Writing Gaps Between Grief and Wrath
let's go with the one I wrote first, shall we? That makes sense
was difficult. I mean, how do you characterise a quasidemonic entity of pure vengeance? Since that was what was requested, that was what had to happen, but I spent a good portion of December gaping at the enormity of the task and trying to hide from it under the blanket.
Inspiration struck, as it often does, in the shower. Getting into the 'head' of the Summoning Dark meant understanding its origins. It meant understanding why anyone would draw it on a wall or door or invoke it in any way. The Dwarves of Discworld are a suspicious and insular lot and they would never do anything like that lightly. Hence the idea of it being a curse as well as a warning was born. Gaps Between Grief and Wrath
became an exploration of that. With a touch of outside inspiration courtesy of The Ring
it started developing into an idea of it being a virus being passed on from Dwarf to Dwarf to Vimes, its current host.
You can't write about the Summoning Dark without mentioning Vimes. Trust me, I tried.

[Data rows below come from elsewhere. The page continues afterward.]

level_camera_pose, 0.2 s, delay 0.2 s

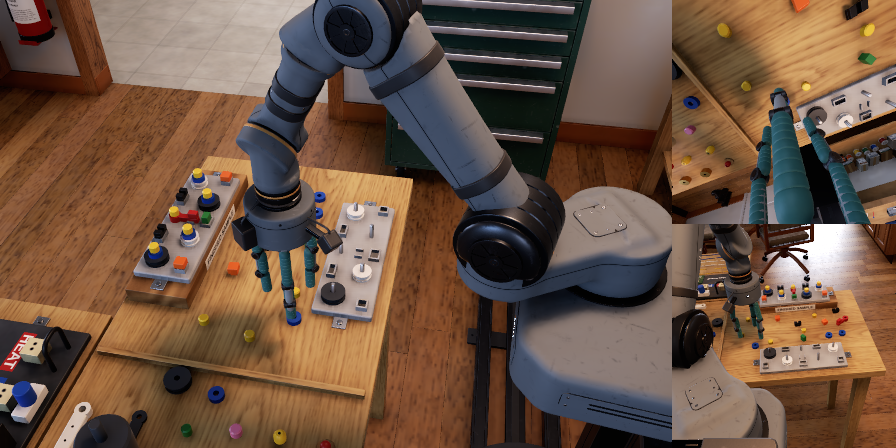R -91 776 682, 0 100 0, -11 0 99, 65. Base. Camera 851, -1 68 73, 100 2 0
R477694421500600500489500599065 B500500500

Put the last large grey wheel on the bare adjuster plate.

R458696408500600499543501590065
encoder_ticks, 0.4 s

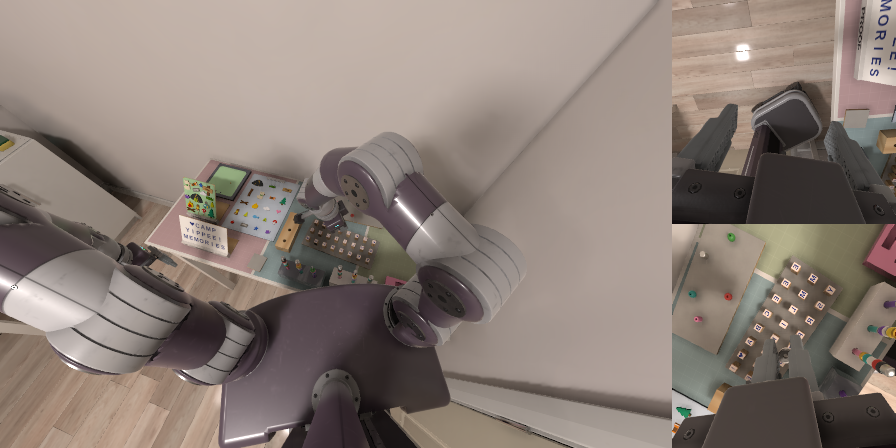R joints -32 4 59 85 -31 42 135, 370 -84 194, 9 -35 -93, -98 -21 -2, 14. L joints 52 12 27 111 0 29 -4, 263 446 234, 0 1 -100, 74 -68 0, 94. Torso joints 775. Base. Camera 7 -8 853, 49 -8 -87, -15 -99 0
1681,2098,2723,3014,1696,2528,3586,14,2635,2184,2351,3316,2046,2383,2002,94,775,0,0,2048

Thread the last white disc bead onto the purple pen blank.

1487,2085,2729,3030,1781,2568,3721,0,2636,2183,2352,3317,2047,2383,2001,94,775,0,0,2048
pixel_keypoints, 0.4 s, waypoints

It was Vimes, and the connection to him, that ended up making the fic just that little bit more poignant. It's mentioned in the books that they develop a sort of respect for each other, but the Summoning Dark isn't going to put up with that for long. It's quasidemonic
. It's going to try to break free, even as it learns from - mutates within - Vimes.

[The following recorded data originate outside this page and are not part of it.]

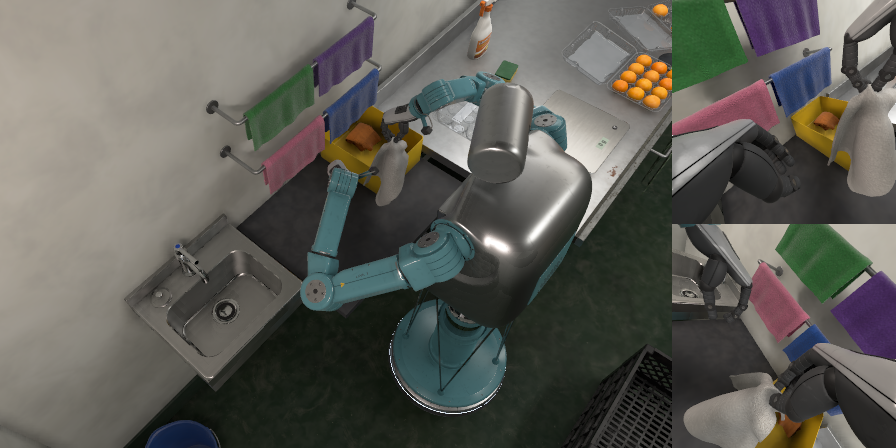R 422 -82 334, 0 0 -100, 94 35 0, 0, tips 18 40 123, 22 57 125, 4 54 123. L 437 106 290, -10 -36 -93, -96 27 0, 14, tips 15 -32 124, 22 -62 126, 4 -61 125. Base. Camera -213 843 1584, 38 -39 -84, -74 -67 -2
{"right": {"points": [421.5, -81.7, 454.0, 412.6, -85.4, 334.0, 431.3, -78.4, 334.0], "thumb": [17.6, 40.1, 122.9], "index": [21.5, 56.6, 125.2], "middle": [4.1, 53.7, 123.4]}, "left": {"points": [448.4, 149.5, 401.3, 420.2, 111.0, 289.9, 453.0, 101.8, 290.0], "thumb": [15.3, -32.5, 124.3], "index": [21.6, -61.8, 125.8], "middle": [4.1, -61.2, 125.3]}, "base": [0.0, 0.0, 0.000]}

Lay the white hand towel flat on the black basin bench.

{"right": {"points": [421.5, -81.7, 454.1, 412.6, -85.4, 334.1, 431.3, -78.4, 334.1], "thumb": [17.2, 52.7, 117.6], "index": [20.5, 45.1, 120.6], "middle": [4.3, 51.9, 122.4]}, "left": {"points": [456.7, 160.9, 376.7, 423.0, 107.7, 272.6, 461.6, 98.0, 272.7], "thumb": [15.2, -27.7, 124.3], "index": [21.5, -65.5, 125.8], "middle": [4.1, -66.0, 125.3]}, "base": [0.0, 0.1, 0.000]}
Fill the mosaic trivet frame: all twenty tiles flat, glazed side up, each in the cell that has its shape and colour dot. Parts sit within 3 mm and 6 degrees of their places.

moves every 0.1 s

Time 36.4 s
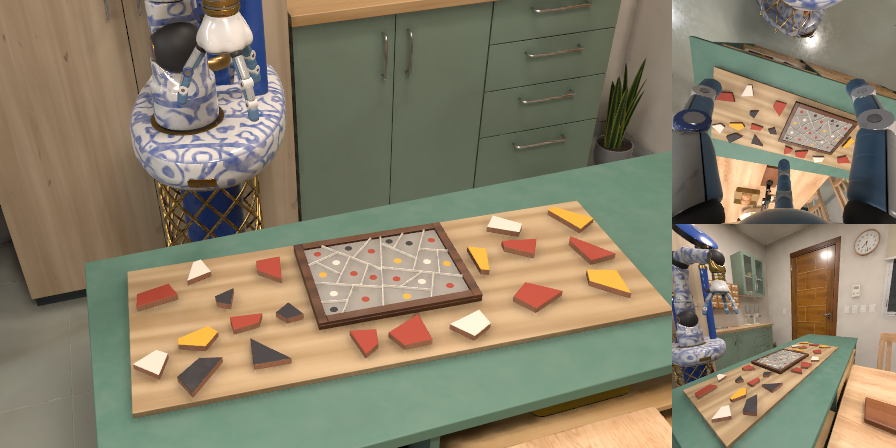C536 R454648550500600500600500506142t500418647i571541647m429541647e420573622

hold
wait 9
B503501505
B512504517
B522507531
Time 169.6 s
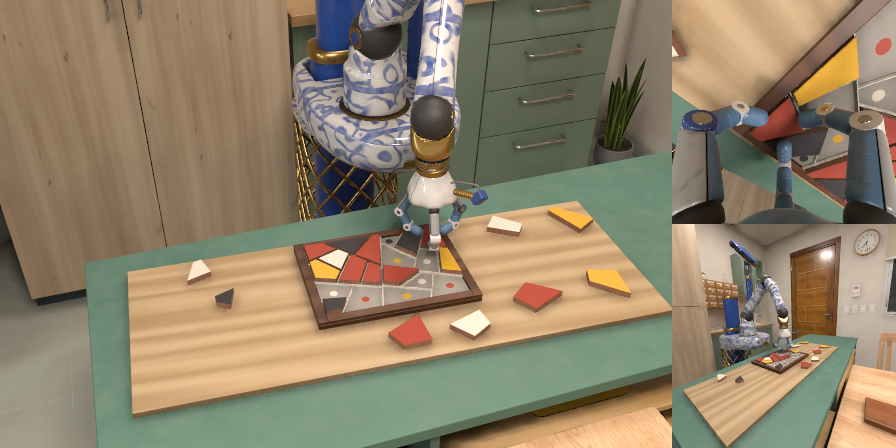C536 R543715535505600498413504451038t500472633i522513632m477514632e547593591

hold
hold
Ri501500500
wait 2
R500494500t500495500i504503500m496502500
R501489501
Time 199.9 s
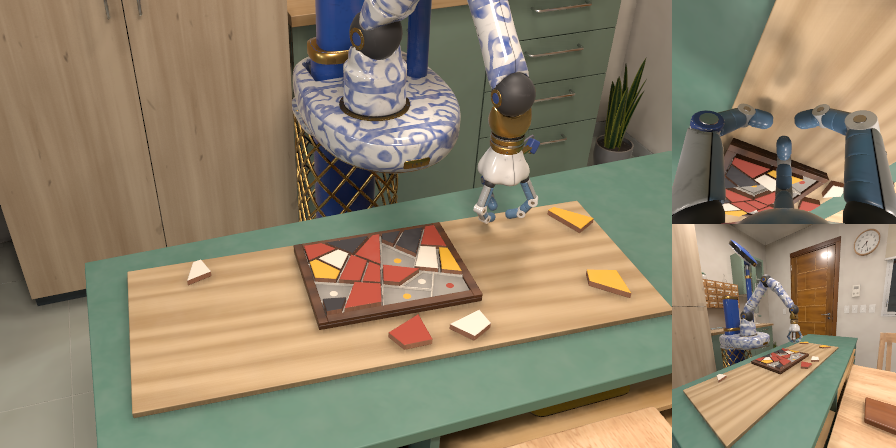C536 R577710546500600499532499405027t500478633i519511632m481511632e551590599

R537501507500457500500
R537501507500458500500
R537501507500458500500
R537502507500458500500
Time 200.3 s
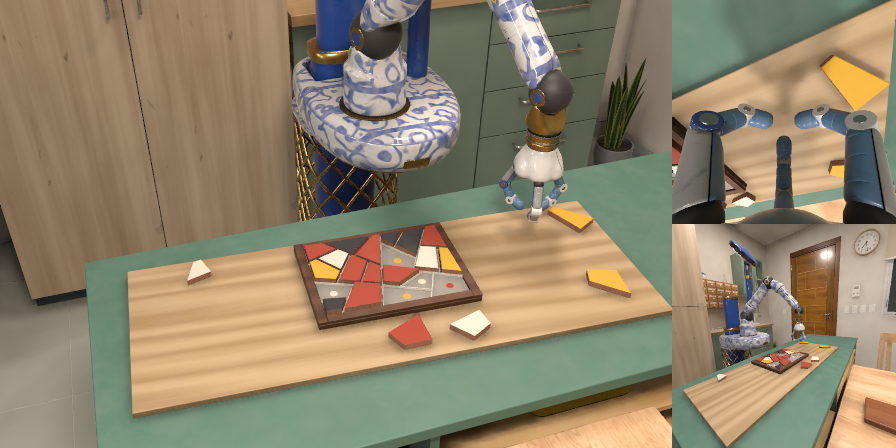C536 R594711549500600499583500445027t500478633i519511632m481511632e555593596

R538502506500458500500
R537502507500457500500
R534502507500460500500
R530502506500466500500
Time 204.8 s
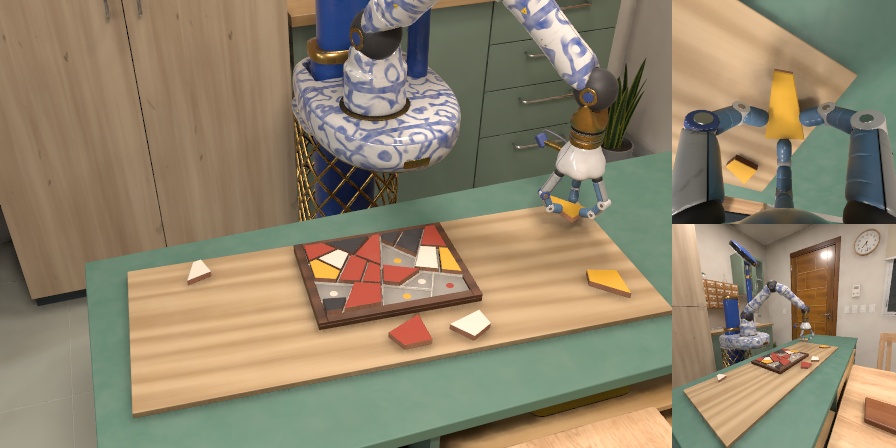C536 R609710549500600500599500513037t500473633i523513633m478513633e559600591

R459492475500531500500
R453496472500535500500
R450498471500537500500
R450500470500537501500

And Vimes? He's learning from it too.
*insert interlude where fluffy-dark time-travel romance was written for challenges elsewhere*The Mud and The Blood and The Struggle
was my way of clawing slowly back into my comfort zone after Gaps Between Grief and Wrath
. I'd written about Polly before, in a fic
done about a year and a half-ish ago, because femmeslash OTP and sudden inspiration and all that jazz. I like Polly. She's tough as nails.

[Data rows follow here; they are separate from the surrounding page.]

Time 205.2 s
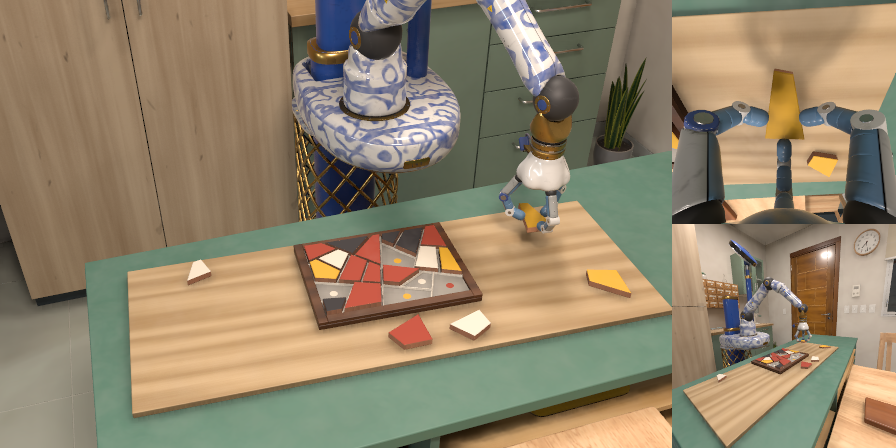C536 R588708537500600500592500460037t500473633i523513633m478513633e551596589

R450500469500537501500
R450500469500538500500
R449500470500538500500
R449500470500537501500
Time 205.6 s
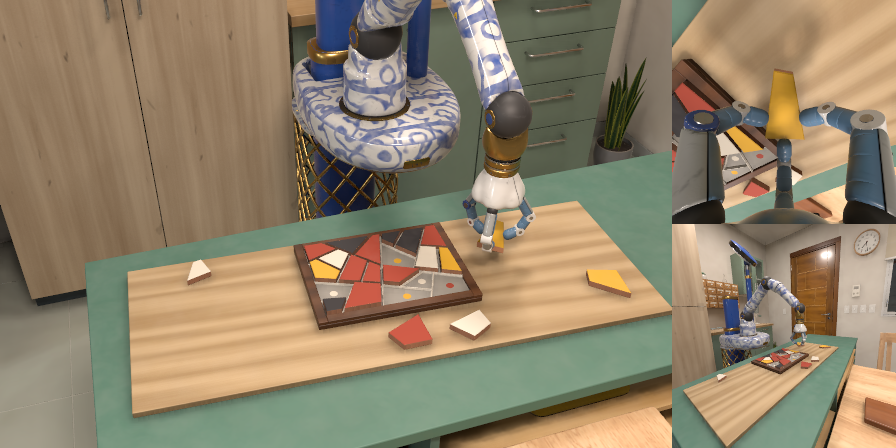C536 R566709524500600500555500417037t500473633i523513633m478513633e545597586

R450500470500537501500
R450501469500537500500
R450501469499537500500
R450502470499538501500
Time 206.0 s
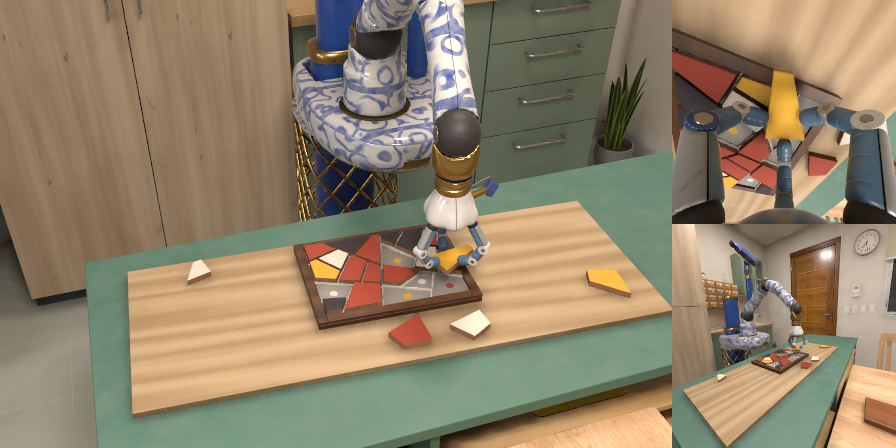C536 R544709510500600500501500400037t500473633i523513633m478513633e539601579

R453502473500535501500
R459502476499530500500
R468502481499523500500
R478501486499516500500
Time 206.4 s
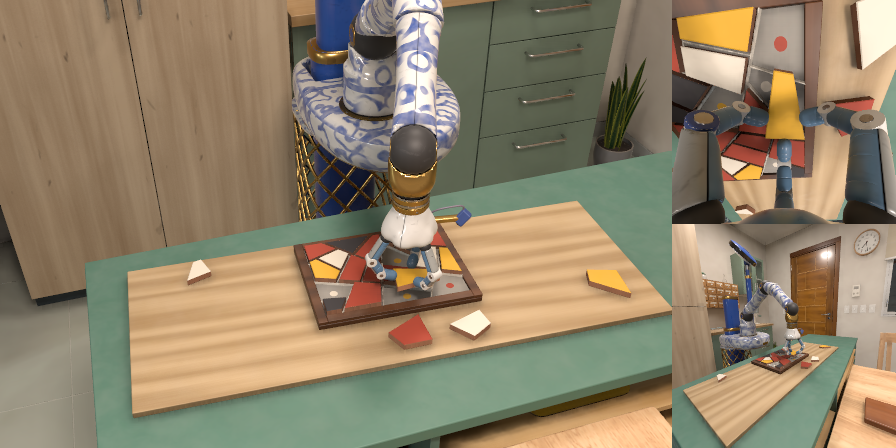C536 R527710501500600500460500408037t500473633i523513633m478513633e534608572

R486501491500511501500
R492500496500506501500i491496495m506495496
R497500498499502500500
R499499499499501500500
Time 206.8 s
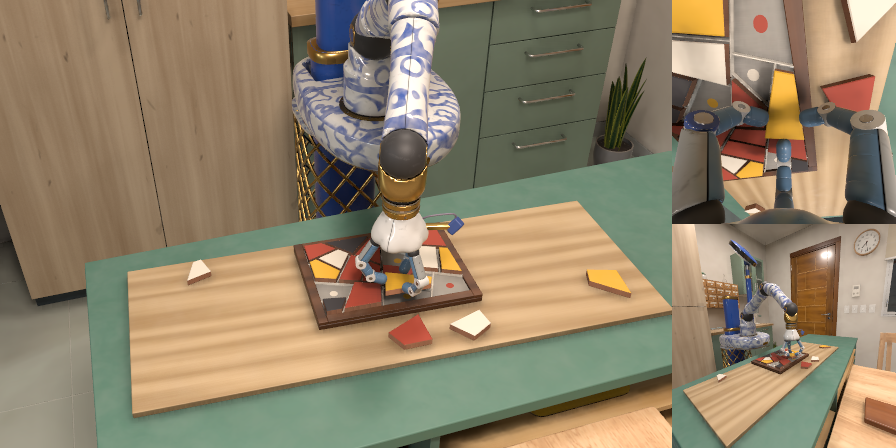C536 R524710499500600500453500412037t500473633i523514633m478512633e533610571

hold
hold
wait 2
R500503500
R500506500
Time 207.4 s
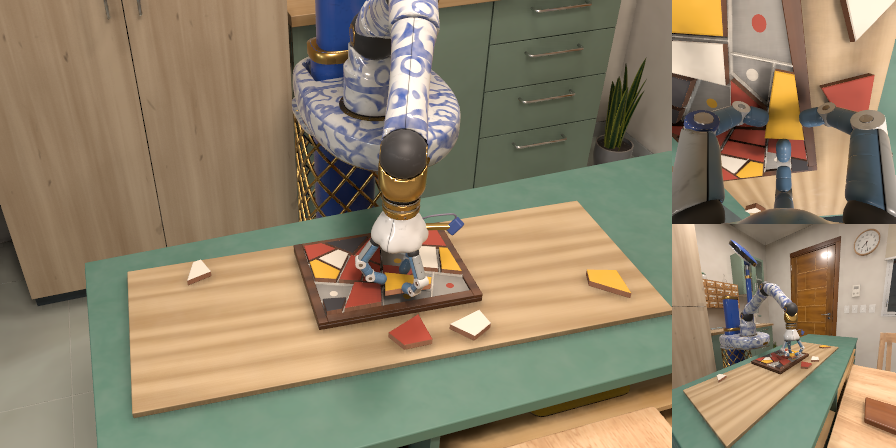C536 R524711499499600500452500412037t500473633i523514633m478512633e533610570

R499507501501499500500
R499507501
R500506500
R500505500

The request was (to paraphrase): Discworld
, anyone, anything, I like footnotes. So really, it was an open book, and I chose Polly to work with. The thing was, OTP or not, I'd already written my Polly/Mal fic and didn't want to write another even though that was a fully plausible option. Instead, I shoved the pairing into the background and thought about who Polly was and why I liked her in the first place.
I like her because she's a soldier. She's strong and determined and awesome, and as a soldier, she's familiar with death. That was literally my train of thought at the time. Polly=awesome=soldier=fighting=death=
Polly meets Death. I wanted to show the strength that made her such an appealing character: her stubbornness and her faith in her comrades (and yeah, Mal). Polly facing off against Death and resolutely not letting herself be afraid became such a strong image in my mind that, as soon as the thought had finished processing, I had to write it.
So that was it. I wrote both fics in a single sitting each. One curled up in a corner and the other on the top of the stairs, creating a hazard with my laptop cable. I then left them to cool for a bit before editing pretty much last minute because that's how I roll.
And posting them...that was both nerve-wracking and relieving at the same time. They were done
, they had filled the prompts and barely made the word-count, and all that was left was for their recipients to (fingers crossed)like them.
Will I be doing Yuletide again next year? A thousand times yes...unless I get distracted by something really, really shiny and skip off into the sunset with it.